[patch 1/] timers: tsc using for cpu scheduling

From: Ananiev, Leonid I (leonid.i.ananiev_at_intel.com)
Date: 06/30/05

  • Next message: Denis Vlasenko: "Re: [PATCH] deinline sleep/delay functions"
    Date:	Thu, 30 Jun 2005 15:43:46 +0400
    To: <linux-kernel@vger.kernel.org>
    
    

                    Patch for using TSC but not PMT in cpu scheduler.

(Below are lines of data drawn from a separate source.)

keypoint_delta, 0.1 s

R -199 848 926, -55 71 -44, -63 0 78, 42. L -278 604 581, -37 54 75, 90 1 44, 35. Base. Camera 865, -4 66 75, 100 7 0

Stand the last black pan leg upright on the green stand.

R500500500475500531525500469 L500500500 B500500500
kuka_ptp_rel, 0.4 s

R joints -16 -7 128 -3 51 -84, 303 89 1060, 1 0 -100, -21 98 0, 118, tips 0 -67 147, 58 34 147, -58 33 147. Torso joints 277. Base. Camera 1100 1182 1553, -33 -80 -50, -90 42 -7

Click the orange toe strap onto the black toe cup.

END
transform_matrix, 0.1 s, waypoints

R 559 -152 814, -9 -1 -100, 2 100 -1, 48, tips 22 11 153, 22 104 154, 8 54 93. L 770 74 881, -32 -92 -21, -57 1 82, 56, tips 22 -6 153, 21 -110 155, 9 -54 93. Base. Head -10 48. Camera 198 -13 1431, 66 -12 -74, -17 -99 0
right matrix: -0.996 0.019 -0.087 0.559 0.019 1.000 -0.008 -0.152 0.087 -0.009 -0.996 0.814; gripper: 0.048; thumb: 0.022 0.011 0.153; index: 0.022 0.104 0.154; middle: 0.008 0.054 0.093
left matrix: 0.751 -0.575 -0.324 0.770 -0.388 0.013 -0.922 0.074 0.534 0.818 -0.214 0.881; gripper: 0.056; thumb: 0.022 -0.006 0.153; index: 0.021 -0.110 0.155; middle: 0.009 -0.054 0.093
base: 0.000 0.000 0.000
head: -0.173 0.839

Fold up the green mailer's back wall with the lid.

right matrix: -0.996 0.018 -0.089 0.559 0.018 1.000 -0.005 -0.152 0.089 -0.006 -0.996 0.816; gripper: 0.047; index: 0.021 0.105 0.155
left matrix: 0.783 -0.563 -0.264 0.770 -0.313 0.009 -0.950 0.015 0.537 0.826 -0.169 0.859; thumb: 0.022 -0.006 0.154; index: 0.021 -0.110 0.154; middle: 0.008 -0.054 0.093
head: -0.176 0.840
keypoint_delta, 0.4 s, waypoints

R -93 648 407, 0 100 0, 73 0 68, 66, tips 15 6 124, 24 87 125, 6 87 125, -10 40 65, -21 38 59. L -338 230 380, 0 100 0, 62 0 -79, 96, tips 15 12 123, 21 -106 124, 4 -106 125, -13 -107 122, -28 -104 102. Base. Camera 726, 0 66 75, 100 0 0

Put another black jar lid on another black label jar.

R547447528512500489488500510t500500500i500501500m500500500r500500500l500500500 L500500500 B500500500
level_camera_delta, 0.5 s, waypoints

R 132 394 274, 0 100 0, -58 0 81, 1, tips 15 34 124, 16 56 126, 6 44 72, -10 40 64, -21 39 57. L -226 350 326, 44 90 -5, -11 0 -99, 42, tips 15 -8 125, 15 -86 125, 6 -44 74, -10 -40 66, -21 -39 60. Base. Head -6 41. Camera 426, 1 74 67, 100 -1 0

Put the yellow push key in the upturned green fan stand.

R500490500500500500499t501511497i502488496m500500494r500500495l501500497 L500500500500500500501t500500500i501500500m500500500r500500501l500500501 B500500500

            It was noted that under high memory load the process which
    generates a lot page faults does not lose own priority at all if
    processor has Power Management Timer (PMT) and for this reason Linux
    uses jiffies_64 for process priority calculation instead of Time Stamp
    Clock (TSC). As a result time is measured with 1000000 nsec granularity:
                                    if (!use_tsc)
                                            return jiffies_64 * (1000000000
    / HZ);
            If process regularly uses processor much less than 1 msec
    scheduler does not see processor using by this process and does not
    decrease priority of process as it is performed on platforms which have
    not PMT or PMT using is suppressed in .config file. The "list of timers,
    ordered by preference" in linux kernel dictates to use Power Management
    timer, if it is on processor and measure process run time in
    milliseconds (jiffies) actually but not in nanoseconds. As a result the
    process which provoke to memory threshing and bad cpu and cash using has
    much higher priority than regular interactive process. You can see that
    cpu using time grows (it is measured by other way - not by function
    sched_clock()) but priority is not bring down and the process is
    considered as high priority interactive one.
    It is known that TSC is incorrect according to astronomical real time as
    a result of PM throttling. But for scheduler purposes the value of work
    executed for each process but not real time spent on cpu makes sense.
    The scheduler actually does not consider process run time as a real
    time: it uses division of variable run_time on CURRENT_BONUS before
    comparison it with sleep average time:
                            run_time /= CURRENT_BONUS;
                            task->sleep_avg -= run_time;
            So run_time is not a real time but some measure of cpu work
    which is performed for current process and we have the right and have to
    use TSC for scheduler purpose if TSC is there on processor and does
    function. Proposed patch makes corresponding modifications. The
    multiplier value which is used for converting TSC ticks to nanoseconds
    in function cycles_2_ns() may be corrected when cpu frequency is changed
    and so scheduler will use ajusted time. But it is not necessarily if we
    agree to measure processor work but not processor time for scheduling.
    If CPU clock speed is variable (PM throttling) it is more correctly to
    use TSC for processor work performed for each process measuring.
    If PMT and jiffies is used for scheduler, some times run_time will be
    increased by 1,000,000 nanoseconds if between begin and end scheduler
    time marks the variable jiffies_64 is increased. It seams that run_time
    will be correct on average. It is not so because the events 'mark begin
    run' and 'jiffies increase' are not independent. They are very
    dependant. Task gets CPU just after jiffies modification.
    The patch for using TSC in sched_clock() function is divided on two
    parts: first part moves duplicated code lines from timer_tsc.c and
    timer_hpet.c to common.c. Second patch deletes global variable use_tsc;
    makes function sched_clock() to use TSC only. . Now the variable
    cyc2ns_scale may be used instead of use_tsc because this variable is not
    0 if kernel had tested TSC successfully.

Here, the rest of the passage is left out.